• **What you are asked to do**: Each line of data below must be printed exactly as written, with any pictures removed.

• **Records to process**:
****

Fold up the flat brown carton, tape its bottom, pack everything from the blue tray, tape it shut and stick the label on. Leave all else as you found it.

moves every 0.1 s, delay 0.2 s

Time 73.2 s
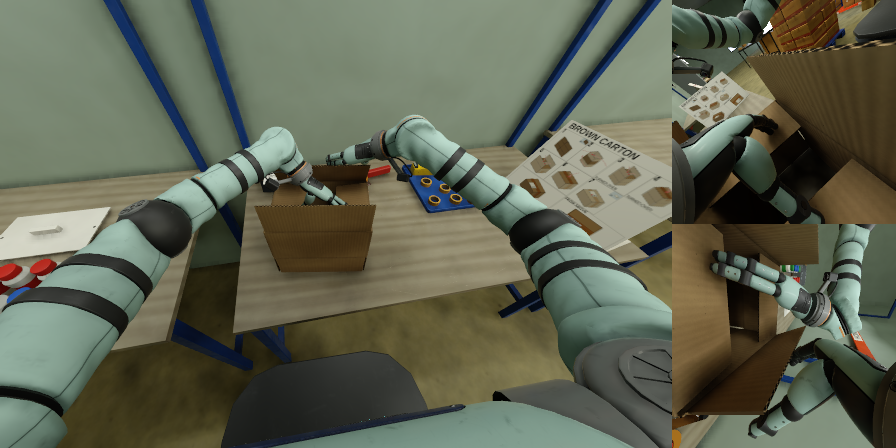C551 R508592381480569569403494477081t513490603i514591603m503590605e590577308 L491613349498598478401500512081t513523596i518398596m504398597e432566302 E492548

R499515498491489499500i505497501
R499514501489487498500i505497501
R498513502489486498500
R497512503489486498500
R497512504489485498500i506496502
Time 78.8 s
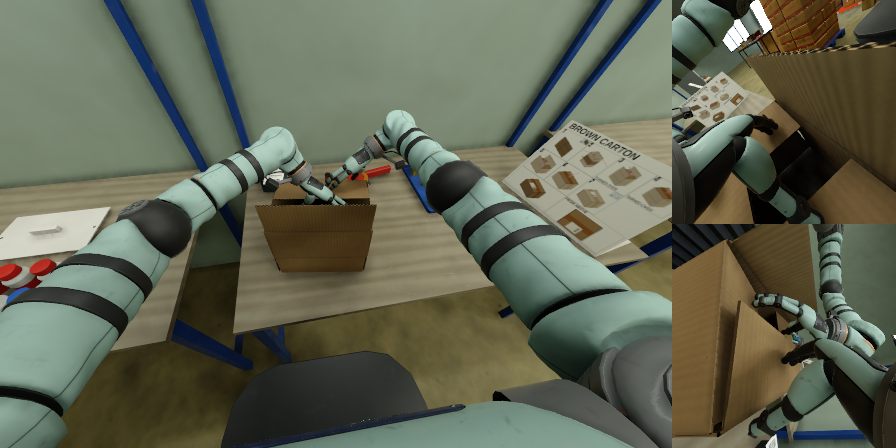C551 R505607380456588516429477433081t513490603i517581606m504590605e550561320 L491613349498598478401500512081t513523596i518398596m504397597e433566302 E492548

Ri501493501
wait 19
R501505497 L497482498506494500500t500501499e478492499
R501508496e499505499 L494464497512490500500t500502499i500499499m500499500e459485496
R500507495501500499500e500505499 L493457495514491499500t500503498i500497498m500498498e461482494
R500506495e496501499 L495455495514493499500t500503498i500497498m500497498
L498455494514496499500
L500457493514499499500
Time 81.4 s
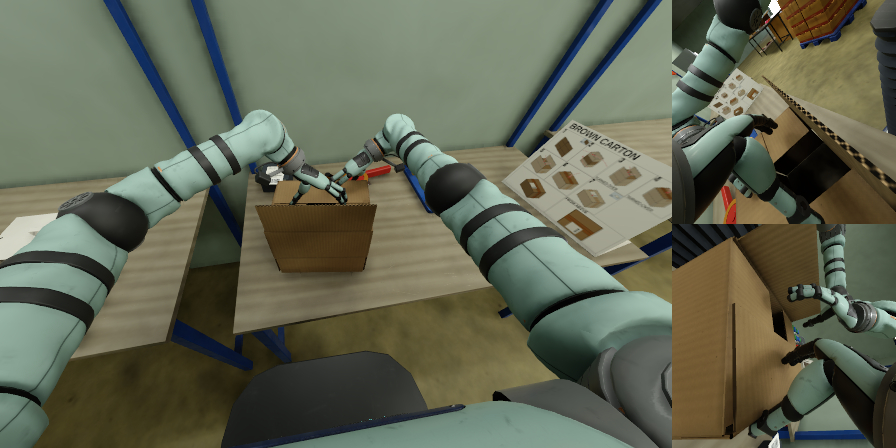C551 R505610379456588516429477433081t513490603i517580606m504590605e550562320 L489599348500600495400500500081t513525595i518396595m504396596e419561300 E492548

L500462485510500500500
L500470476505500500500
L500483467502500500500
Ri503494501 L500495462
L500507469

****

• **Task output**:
Fold up the flat brown carton, tape its bottom, pack everything from the blue tray, tape it shut and stick the label on. Leave all else as you found it.

moves every 0.1 s, delay 0.2 s

Time 73.2 s
C551 R508592381480569569403494477081t513490603i514591603m503590605e590577308 L491613349498598478401500512081t513523596i518398596m504398597e432566302 E492548

R499515498491489499500i505497501
R499514501489487498500i505497501
R498513502489486498500
R497512503489486498500
R497512504489485498500i506496502
Time 78.8 s
C551 R505607380456588516429477433081t513490603i517581606m504590605e550561320 L491613349498598478401500512081t513523596i518398596m504397597e433566302 E492548

Ri501493501
wait 19
R501505497 L497482498506494500500t500501499e478492499
R501508496e499505499 L494464497512490500500t500502499i500499499m500499500e459485496
R500507495501500499500e500505499 L493457495514491499500t500503498i500497498m500498498e461482494
R500506495e496501499 L495455495514493499500t500503498i500497498m500497498
L498455494514496499500
L500457493514499499500
Time 81.4 s
C551 R505610379456588516429477433081t513490603i517580606m504590605e550562320 L489599348500600495400500500081t513525595i518396595m504396596e419561300 E492548

L500462485510500500500
L500470476505500500500
L500483467502500500500
Ri503494501 L500495462
L500507469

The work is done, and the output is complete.